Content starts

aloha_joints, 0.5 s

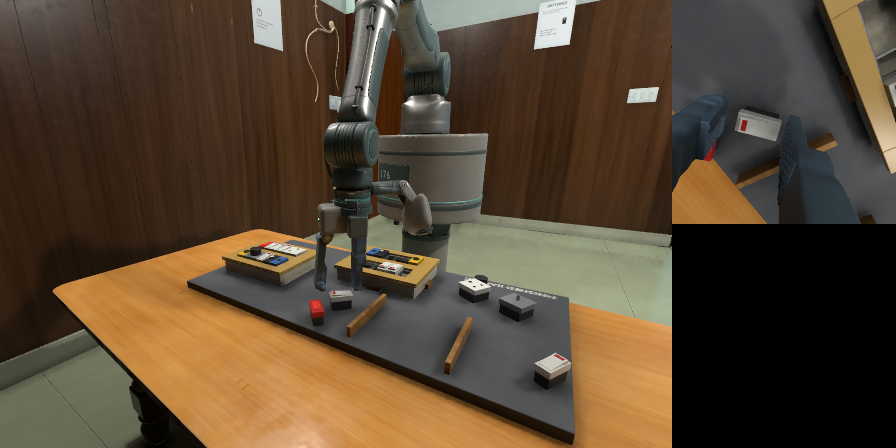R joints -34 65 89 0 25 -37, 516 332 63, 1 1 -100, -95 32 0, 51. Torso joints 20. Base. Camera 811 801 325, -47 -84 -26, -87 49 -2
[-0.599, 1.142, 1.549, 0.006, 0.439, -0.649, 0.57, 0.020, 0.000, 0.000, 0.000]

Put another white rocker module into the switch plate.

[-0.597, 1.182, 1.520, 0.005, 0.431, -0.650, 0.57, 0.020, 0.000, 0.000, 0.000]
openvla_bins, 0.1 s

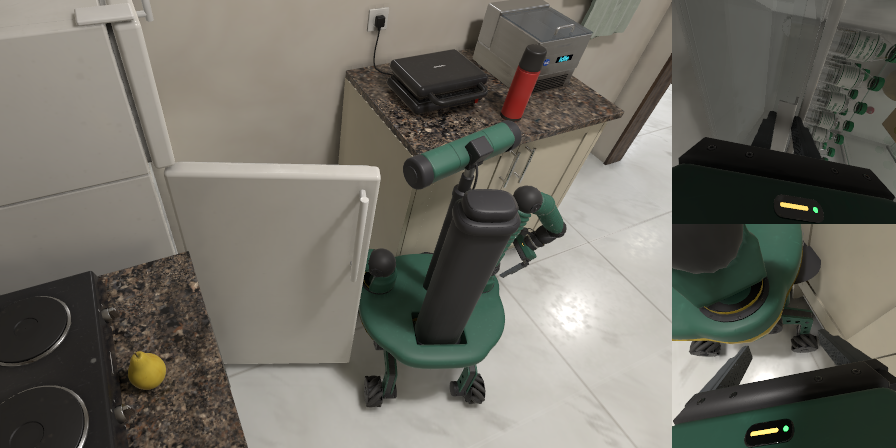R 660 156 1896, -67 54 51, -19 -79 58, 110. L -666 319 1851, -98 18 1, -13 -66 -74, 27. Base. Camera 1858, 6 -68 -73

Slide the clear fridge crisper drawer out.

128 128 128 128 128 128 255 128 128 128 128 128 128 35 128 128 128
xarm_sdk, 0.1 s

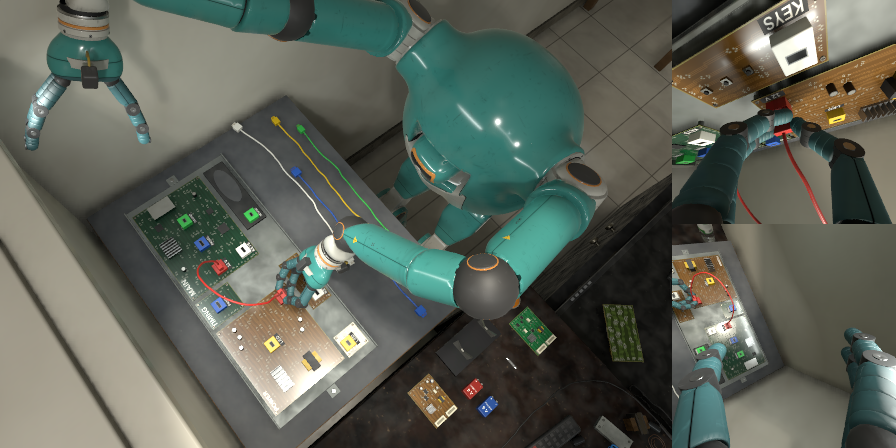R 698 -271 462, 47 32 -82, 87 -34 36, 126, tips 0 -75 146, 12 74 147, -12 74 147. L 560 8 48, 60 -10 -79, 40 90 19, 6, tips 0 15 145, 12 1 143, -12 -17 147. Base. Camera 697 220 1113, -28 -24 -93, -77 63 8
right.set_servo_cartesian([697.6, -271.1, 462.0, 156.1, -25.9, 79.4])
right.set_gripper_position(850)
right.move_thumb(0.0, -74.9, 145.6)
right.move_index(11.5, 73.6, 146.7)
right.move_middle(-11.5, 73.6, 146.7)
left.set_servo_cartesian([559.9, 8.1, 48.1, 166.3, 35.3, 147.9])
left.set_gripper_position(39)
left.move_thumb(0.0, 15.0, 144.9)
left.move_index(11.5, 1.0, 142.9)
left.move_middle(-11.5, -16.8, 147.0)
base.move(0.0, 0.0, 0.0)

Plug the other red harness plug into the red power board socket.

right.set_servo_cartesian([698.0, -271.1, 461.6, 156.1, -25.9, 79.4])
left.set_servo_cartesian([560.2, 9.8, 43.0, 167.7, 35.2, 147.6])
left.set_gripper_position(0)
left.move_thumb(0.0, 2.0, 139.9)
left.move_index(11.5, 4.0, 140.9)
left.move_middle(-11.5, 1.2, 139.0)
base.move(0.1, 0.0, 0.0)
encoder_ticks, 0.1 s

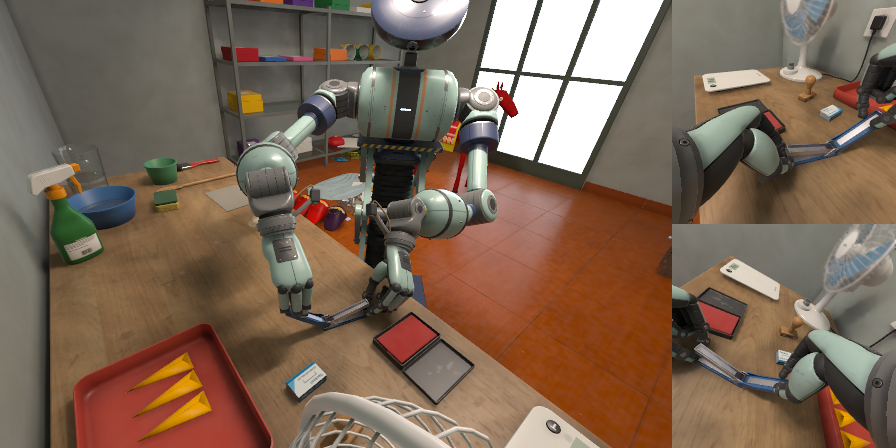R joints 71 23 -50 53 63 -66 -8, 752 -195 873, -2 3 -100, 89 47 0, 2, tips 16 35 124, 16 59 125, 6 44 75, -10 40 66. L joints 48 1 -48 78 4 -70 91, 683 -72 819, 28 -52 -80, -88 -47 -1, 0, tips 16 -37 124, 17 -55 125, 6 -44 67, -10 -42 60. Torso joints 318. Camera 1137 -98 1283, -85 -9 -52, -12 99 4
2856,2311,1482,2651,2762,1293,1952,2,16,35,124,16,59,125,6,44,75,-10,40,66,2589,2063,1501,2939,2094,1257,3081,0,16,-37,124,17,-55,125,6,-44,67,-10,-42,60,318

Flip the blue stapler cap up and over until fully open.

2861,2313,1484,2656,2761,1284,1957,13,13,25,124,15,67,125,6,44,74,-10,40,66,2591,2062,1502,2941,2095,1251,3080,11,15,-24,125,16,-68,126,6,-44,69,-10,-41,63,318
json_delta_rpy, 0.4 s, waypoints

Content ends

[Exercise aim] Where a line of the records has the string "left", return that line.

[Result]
left.set_servo_cartesian([559.9, 8.1, 48.1, 166.3, 35.3, 147.9])
left.set_gripper_position(39)
left.move_thumb(0.0, 15.0, 144.9)
left.move_index(11.5, 1.0, 142.9)
left.move_middle(-11.5, -16.8, 147.0)
left.set_servo_cartesian([560.2, 9.8, 43.0, 167.7, 35.2, 147.6])
left.set_gripper_position(0)
left.move_thumb(0.0, 2.0, 139.9)
left.move_index(11.5, 4.0, 140.9)
left.move_middle(-11.5, 1.2, 139.0)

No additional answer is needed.